Ota Kazuhiro, Takeuchi Toshihisa, Ozaki Haruhiko, Harada Satoshi, Kojima Yuichi, Higuchi Kazuhide
2nd Department of Internal Medicine, Osaka Medical College, Japan.
Intern Med. 2015;54(9):1049-52. doi: 10.2169/internalmedicine.54.3987. Epub 2015 May 1.

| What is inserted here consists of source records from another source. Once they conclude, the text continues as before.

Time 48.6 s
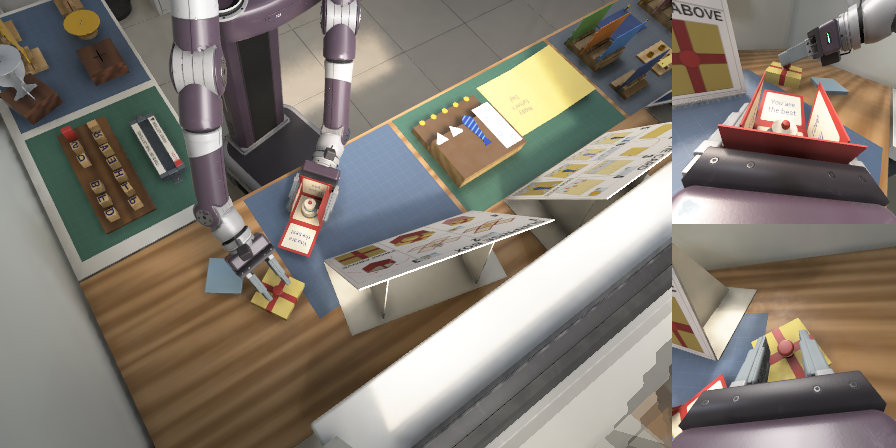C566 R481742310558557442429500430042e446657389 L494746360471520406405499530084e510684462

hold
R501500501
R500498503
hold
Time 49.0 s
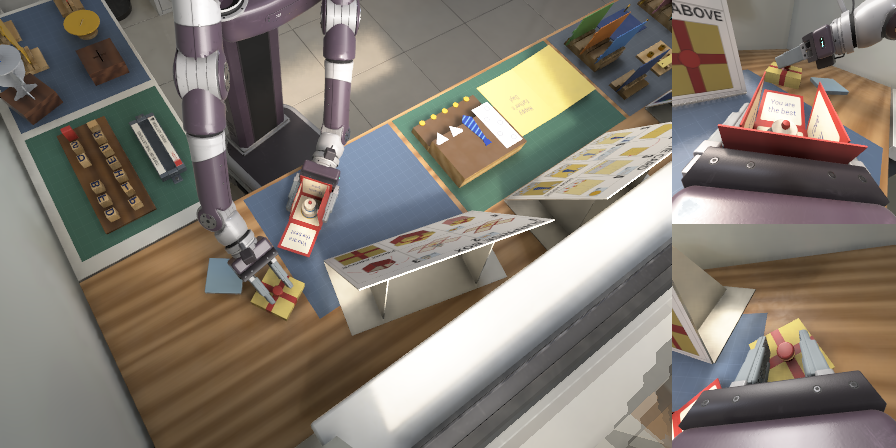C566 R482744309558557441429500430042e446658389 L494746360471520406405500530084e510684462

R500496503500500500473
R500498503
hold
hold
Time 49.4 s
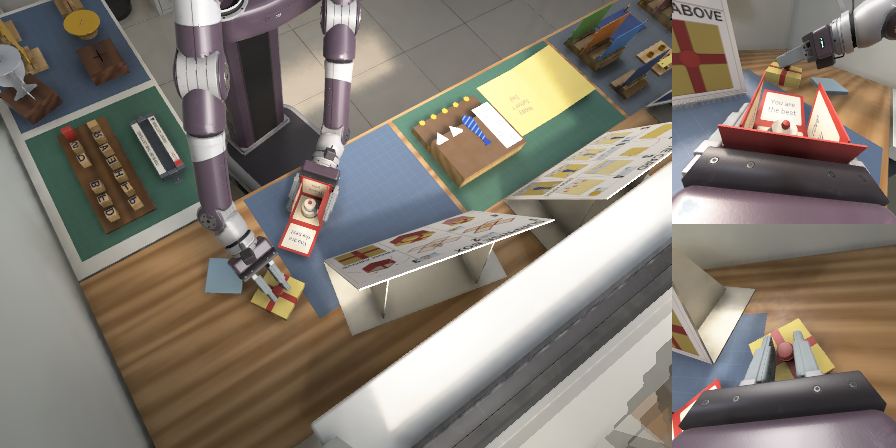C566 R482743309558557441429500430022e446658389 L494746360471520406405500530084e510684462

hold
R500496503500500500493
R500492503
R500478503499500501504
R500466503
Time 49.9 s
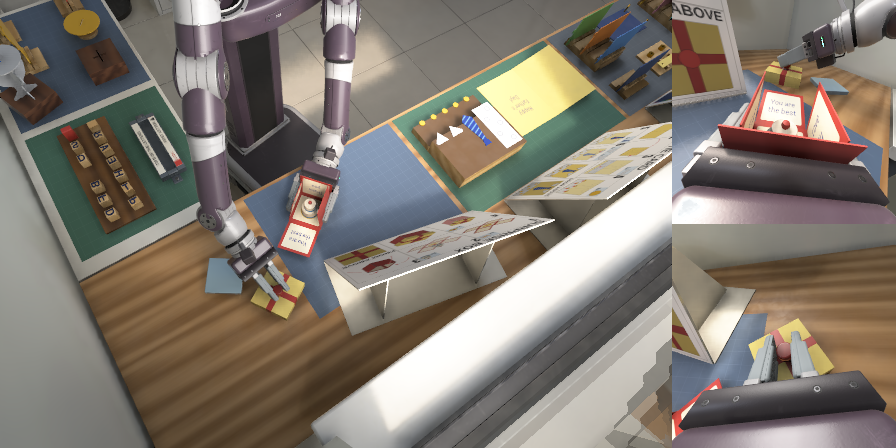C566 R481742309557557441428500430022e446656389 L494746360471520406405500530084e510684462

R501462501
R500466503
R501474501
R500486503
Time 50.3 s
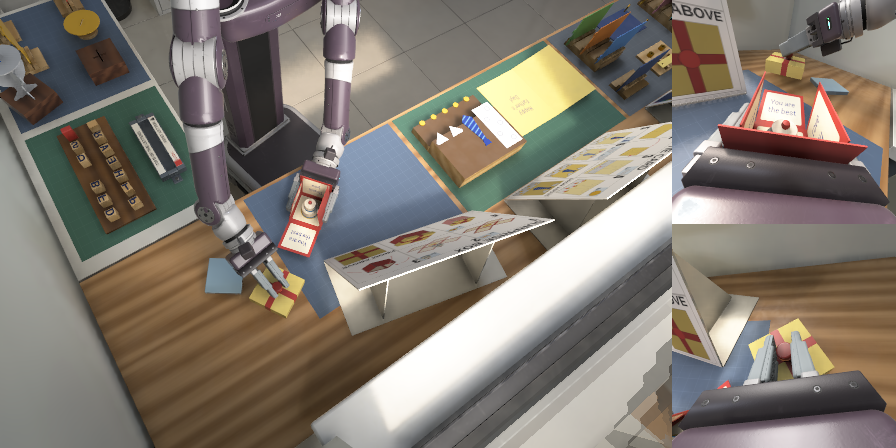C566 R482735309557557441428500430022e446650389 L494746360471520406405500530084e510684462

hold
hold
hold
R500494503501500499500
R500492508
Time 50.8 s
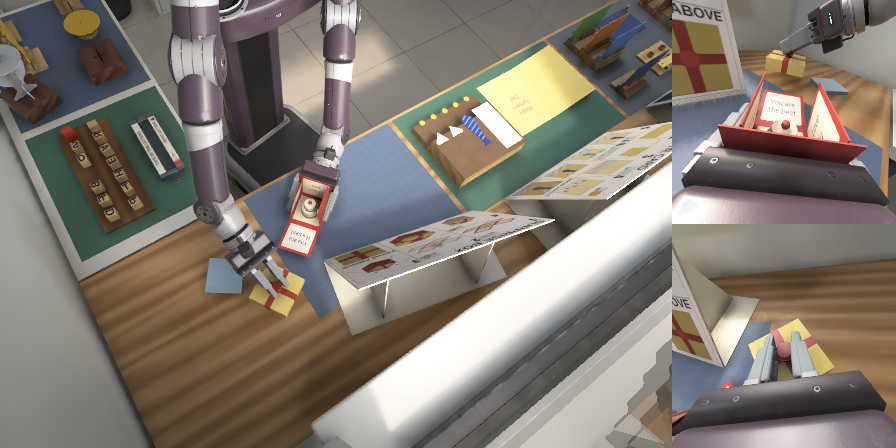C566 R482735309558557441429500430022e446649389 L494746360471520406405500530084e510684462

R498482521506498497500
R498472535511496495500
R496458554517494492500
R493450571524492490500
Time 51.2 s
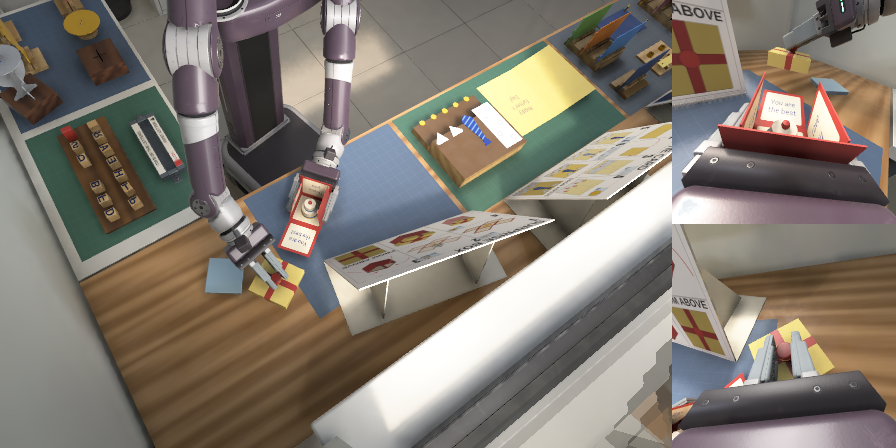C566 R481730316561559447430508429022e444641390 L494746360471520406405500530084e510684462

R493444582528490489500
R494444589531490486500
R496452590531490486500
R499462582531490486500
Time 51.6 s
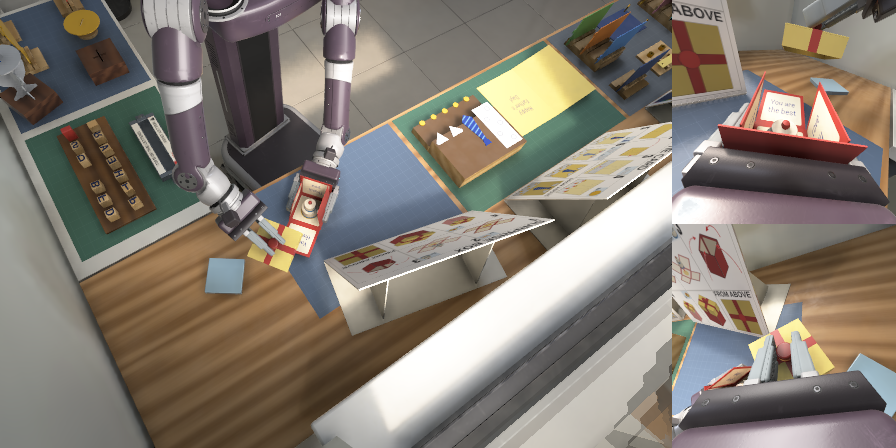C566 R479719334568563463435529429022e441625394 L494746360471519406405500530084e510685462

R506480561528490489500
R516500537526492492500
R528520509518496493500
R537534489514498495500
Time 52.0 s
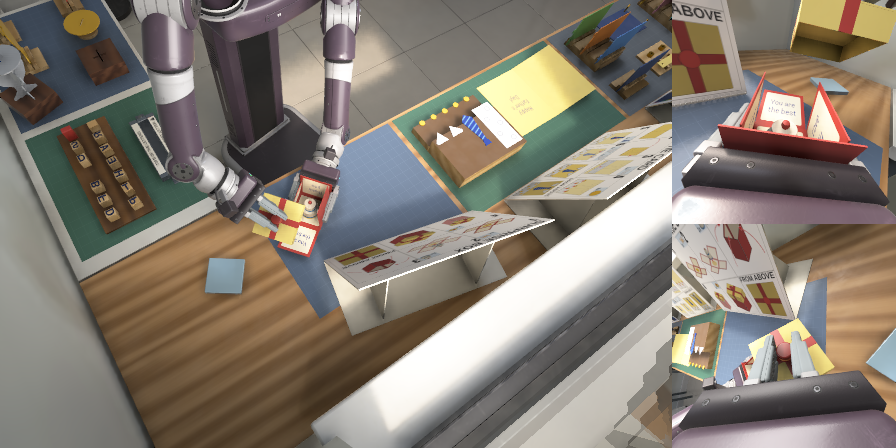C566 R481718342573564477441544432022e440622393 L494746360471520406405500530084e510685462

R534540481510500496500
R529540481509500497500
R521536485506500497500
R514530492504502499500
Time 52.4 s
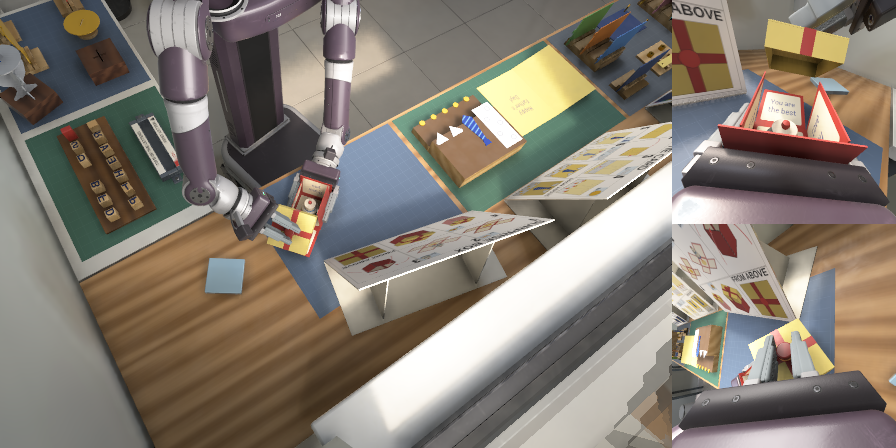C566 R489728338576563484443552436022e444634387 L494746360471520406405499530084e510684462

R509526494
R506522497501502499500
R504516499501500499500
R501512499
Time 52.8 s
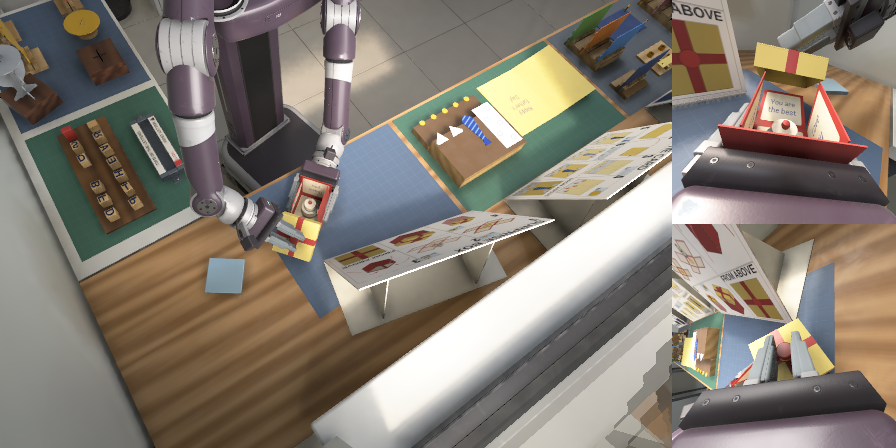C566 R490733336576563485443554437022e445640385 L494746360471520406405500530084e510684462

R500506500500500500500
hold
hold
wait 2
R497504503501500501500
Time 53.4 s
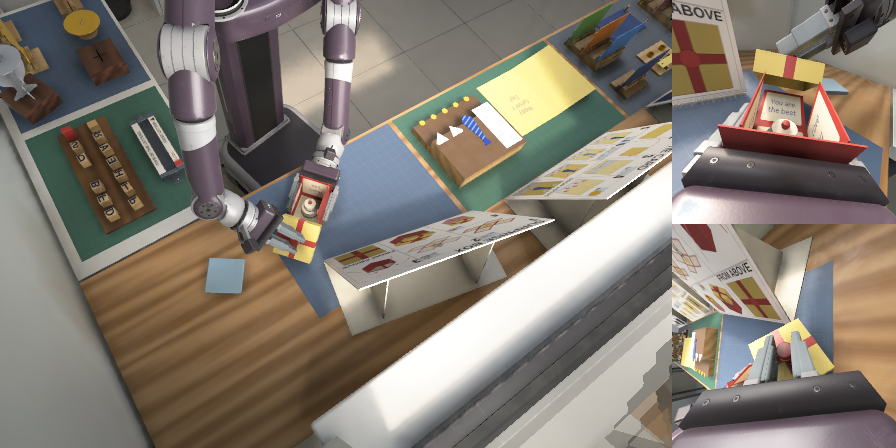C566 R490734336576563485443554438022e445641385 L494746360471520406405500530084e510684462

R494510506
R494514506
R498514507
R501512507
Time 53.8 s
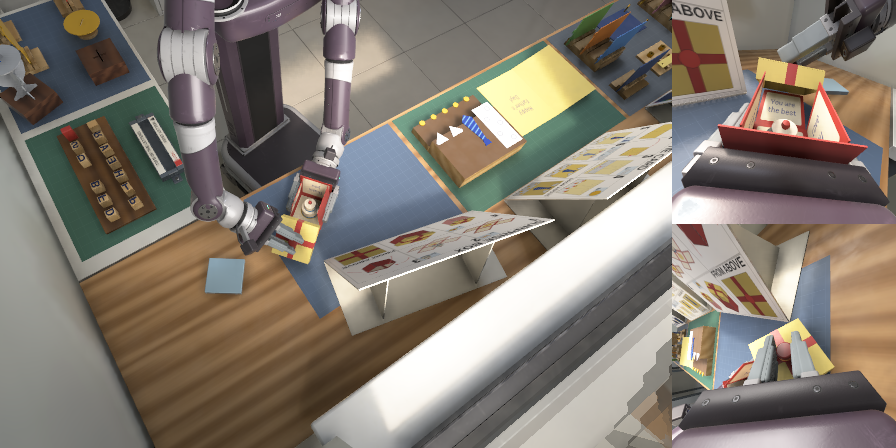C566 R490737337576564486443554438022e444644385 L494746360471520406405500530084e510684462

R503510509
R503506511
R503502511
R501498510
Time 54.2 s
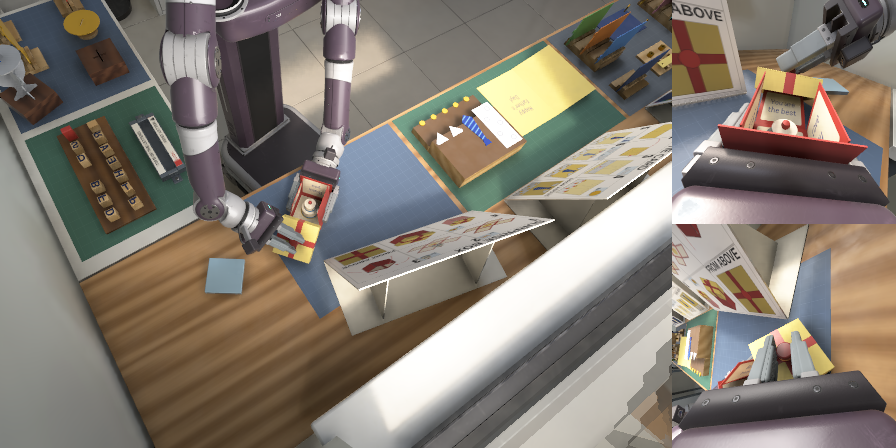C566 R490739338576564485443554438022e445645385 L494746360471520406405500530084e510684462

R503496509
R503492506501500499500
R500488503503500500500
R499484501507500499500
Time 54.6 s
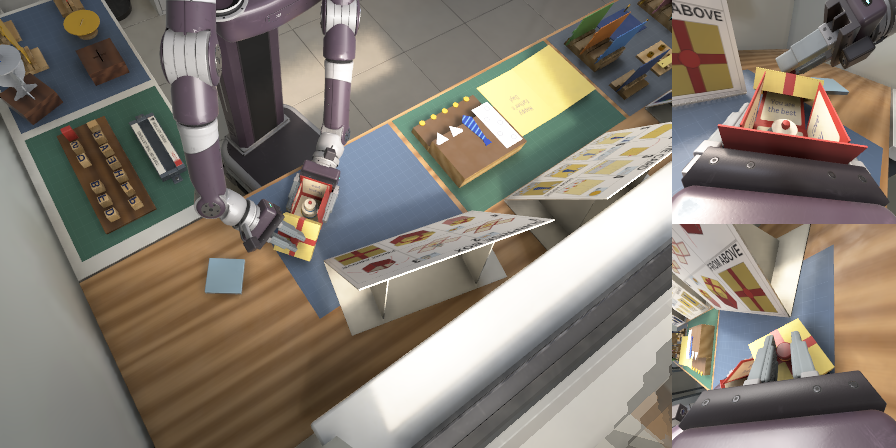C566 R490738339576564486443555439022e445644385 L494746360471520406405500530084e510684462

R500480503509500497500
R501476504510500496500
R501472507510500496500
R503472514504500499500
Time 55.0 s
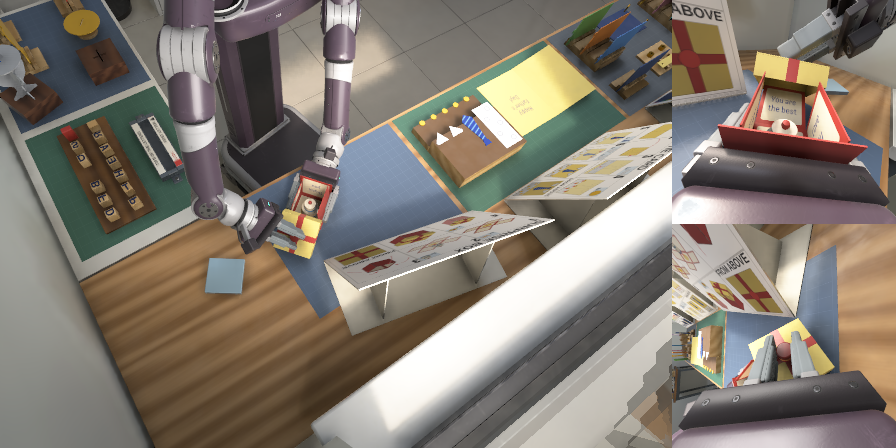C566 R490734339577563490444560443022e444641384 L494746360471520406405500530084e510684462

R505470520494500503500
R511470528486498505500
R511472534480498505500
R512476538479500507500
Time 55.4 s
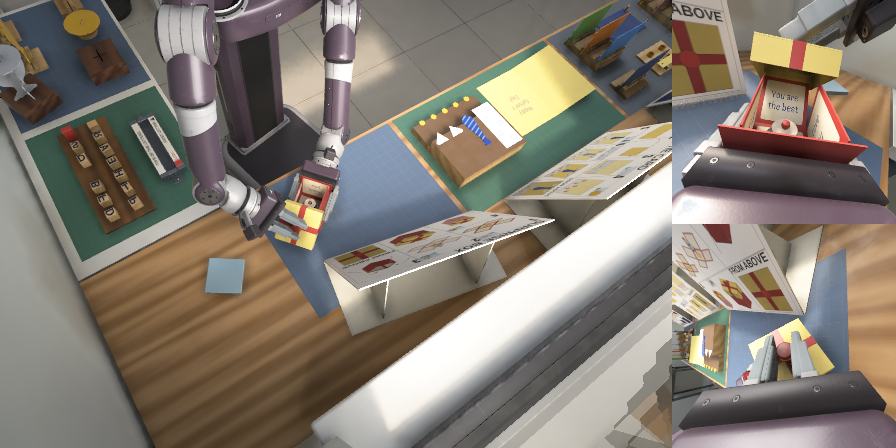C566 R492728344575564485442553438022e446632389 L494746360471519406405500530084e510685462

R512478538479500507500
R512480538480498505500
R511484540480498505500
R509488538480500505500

There are no previous reports of esophageal perforation due to endoscopic submucosal dissection developing into pyothorax. We herein describe a case of esophageal healing following perforation in a 60-year-old woman undergoing esophageal endoscopic submucosal dissection. Post-procedural computed tomography revealed pyothorax in the right thoracic cavity, compressing the right lung. The pyothorax did not improve despite treatment with thoracic drainage because the esophageal lumen was connected to the right thoracic cavity. In order to close the site of esophageal perforation, we inserted a covered self-expandable metal stent. The affected site subsequently healed without complications, allowing the drainage tube and stent to be removed.
既往尚无关于内镜黏膜下剥离术导致食管穿孔并发脓胸的报道。我们在此描述一例60岁女性在接受食管内镜黏膜下剥离术后食管穿孔愈合的病例。术后计算机断层扫描显示右胸腔有脓胸,压迫右肺。尽管进行了胸腔引流治疗,但脓胸仍未改善,因为食管腔与右胸腔相通。为了闭合食管穿孔部位,我们插入了一个带覆膜的自膨式金属支架。随后,病变部位顺利愈合,无并发症发生,引流管和支架得以拔除。